Another area where Amcor has achieved operational efficiency is through its supply chain management. The company has developed a robust and resilient supply chain network, ensuring a reliable flow of raw materials and timely delivery of finished products to its customers. Amcor's strategic partnerships with suppliers and logistics providers have enabled it to optimize transportation costs and reduce lead times.

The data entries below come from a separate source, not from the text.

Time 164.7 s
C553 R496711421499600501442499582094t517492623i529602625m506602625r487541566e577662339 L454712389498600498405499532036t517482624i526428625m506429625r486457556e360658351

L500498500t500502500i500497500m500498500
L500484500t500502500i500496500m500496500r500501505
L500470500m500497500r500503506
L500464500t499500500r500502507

The ongoing pursuit of operational efficiency has positioned Amcor well for future growth. The company's ability to continuously improve its operations provides a competitive advantage and creates a solid foundation for sustained profitability. As Amcor enters new markets and expands its product offerings, its focus on operational efficiency will continue to play a vital role in driving its success.

This exclusive content is only available to premium users.


  1. Swaminathan A, Joachims T. 2015. Batch learning from logged bandit feedback through counterfactual risk minimization. J. Mach. Learn. Res. 16:1731–55
  2. S. J. Russell and P. Norvig. Artificial Intelligence: A Modern Approach. Prentice Hall, Englewood Cliffs, NJ, 3nd edition, 2010
  3. P. Artzner, F. Delbaen, J. Eber, and D. Heath. Coherent measures of risk. Journal of Mathematical Finance, 9(3):203–228, 1999
  4. Tibshirani R. 1996. Regression shrinkage and selection via the lasso. J. R. Stat. Soc. B 58:267–88
  5. Z. Wang, T. Schaul, M. Hessel, H. van Hasselt, M. Lanctot, and N. de Freitas. Dueling network architectures for deep reinforcement learning. In Proceedings of the International Conference on Machine Learning (ICML), pages 1995–2003, 2016.
  6. Hartford J, Lewis G, Taddy M. 2016. Counterfactual prediction with deep instrumental variables networks. arXiv:1612.09596 [stat.AP]
  7. J. Z. Leibo, V. Zambaldi, M. Lanctot, J. Marecki, and T. Graepel. Multi-agent Reinforcement Learning in Sequential Social Dilemmas. In Proceedings of the 16th International Conference on Autonomous Agents and Multiagent Systems (AAMAS 2017), Sao Paulo, Brazil, 2017


  • Live broadcast of expert trader insights
  • Real-time stock market analysis
  • Access to a library of research dataset (API,XLS,JSON)
  • Real-time updates
  • In-depth research reports (PDF)

This project is licensed under the license; additional terms may apply.